Come to the party

Fourth Sunday in Lent; 27 March 2022; Lent 4C (RCL); Joshua 5:9-12; Psalm 32; 2 Corinthians 5:16-21; Luke 15:1-3, 11b-32.

Reconciliation is hard work. All too often, when we think of the forgiveness of sin, we think that God has done this once and for all, and that’s all there is to that. However, Paul tells us that in Christ, God was reconciling the world to Godself, not holding their trespasses against them. Not hold their trespasses against them is just the first step of reconciliation. One has then to move past the consequences of those trespasses.

The parable of the waiting father shows just how hard it is to move past the consequences. The younger son asks his father for his share of the inheritance, which means he essentially treats his father as if dead already.
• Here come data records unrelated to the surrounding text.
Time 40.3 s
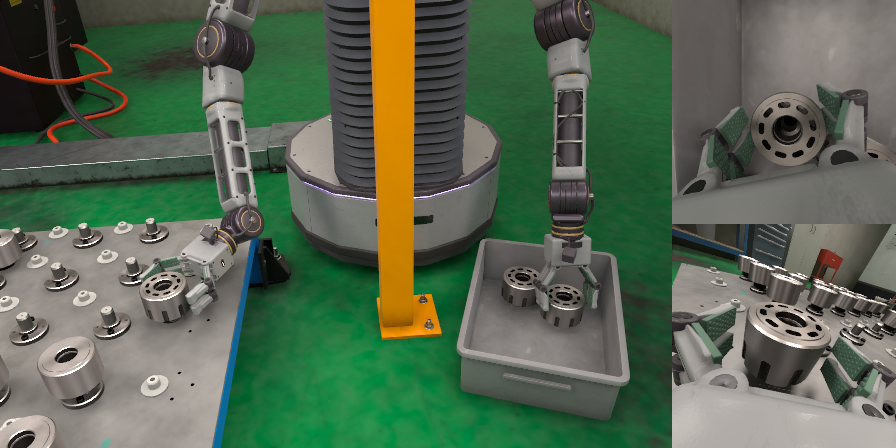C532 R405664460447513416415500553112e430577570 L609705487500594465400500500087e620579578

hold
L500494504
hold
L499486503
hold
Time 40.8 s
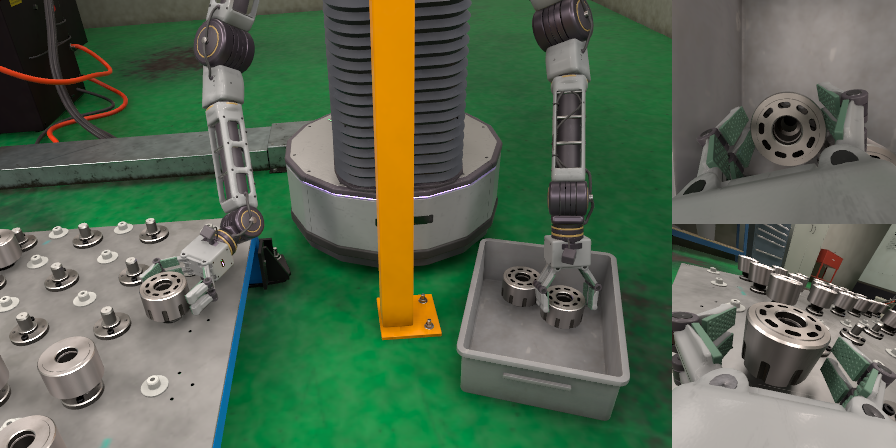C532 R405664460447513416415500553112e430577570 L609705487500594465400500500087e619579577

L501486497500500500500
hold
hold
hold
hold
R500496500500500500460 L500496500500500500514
We know the story — he then goes and squanders the whole lot with loose living. In his penury, he comes to himself and returns home. There are several fascinating details in the story.

He rehearses a little speech he will make to his father (notice that in rehearsing the speech, he addresses his father as “Father”). He will end by saying he is no longer worthy to be called a son. When he actually makes the speech, his father interrupts him before he can make this last claim.

When the older son hears the party going on in the house, and his father comes out to invite him in, the older son does not address his father as “Father,” but just begins, “Listen.” He then identifies his brother as “this son of yours.” The father re-identifies the younger son as “this brother of yours.” The father then tells the older son that “everything of mine is yours,” which is true because the younger son has already taken his portion. Everything left belongs to the older son.

What I find fascinating, and cannot find in any commentary, is that what the older son hears when he comes in from the field is συμφωνίας καὶ χορῶν (symphonias kai xoron – symphonies and choruses), the music associated with Greek comedies and tragedies. He does not hear music and dancing, but the music associated with Greek worship of the gods.

The epic of Israel is replete with stories of favored younger sons (Israel/Jacob is a favored younger son). Luke’s hearers would hear the story against this background, but in this case, the younger son welcomed home is Greek (remember, he was feeding pigs). Romans 1 – 2 gives an account of how the Gentiles (Greeks) exchanged their knowledge of God (available through creation) for false worship, and squandered their inheritance with loose living. In this story, Israel is the older son, and he is miffed that Greeks have come into the party, welcomed home by the waiting father (who actually runs out into the road to greet the younger son, loosing all dignity in doing so).

The question the story leaves unanswered is whether the older son comes to the party. If we raise too many questions about who else gets in to the party, we are likely to miss it.